The anterior approach to hip replacement requires special instrumentation and training. It allows for repairing the hip joint without cutting Muscles tendons or nerves. The rehabilitation after surgery is faster, on average resulting in fewer days in the hospital. Limping is eliminated on average 16 days after anterior hip approach vs. 24 days after a posterior approach. Pain relief is faster, 98% of patients are off narcotics 2 weeks after an anterior approach, vs. 70% off narcotics after a posterior approach.

The risk of dislocation after anterior approach is lower due to not having to cut muscle or tendons and a much stronger repair of the anterior capsule. There are no restrictions on hip flexion after an anterior approach.

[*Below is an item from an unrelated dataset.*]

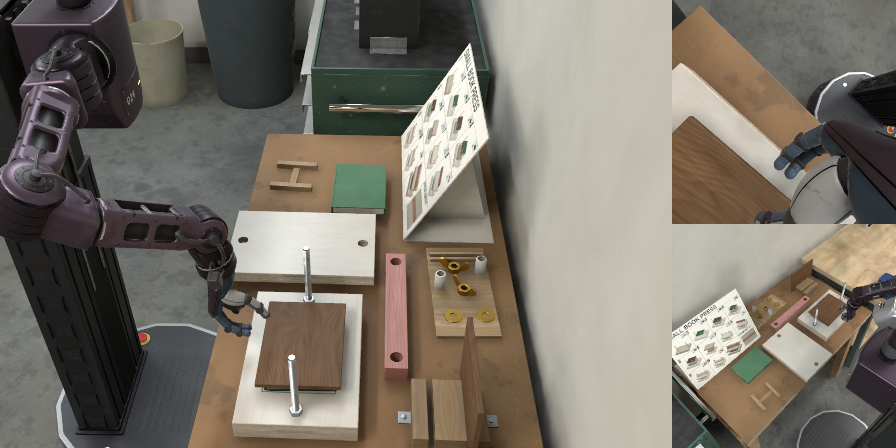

There are however a number of reasons not to consider an anterior approach to hip replacement. These are related to the limitations of working through a very small incision. There is a small superficial nerve, the lateral femoral cutaneous nerve, which can be stretched during the procedure. This can result in hypersensitive skin or numbness on the front of the thigh for 6-12 months after surgery in up to 17% of patients. I do not recommend this approach in specific patients:

  1. Prior surgery through the posterior approach.
  2. Significant deformity, that wound necessitate lengthening or shortening, of the leg length.
  3. Marked Obesity.

Hip replacement through an anterior approach has sped up the initial recovery after surgery. It has eliminated the need for hip flexion restrictions after surgery. In the correct situation this approach allows for rapid rehabilitation out patient hip replacement. This is the latest improvement to hip replacement, one the most successful Orthopedic procedures.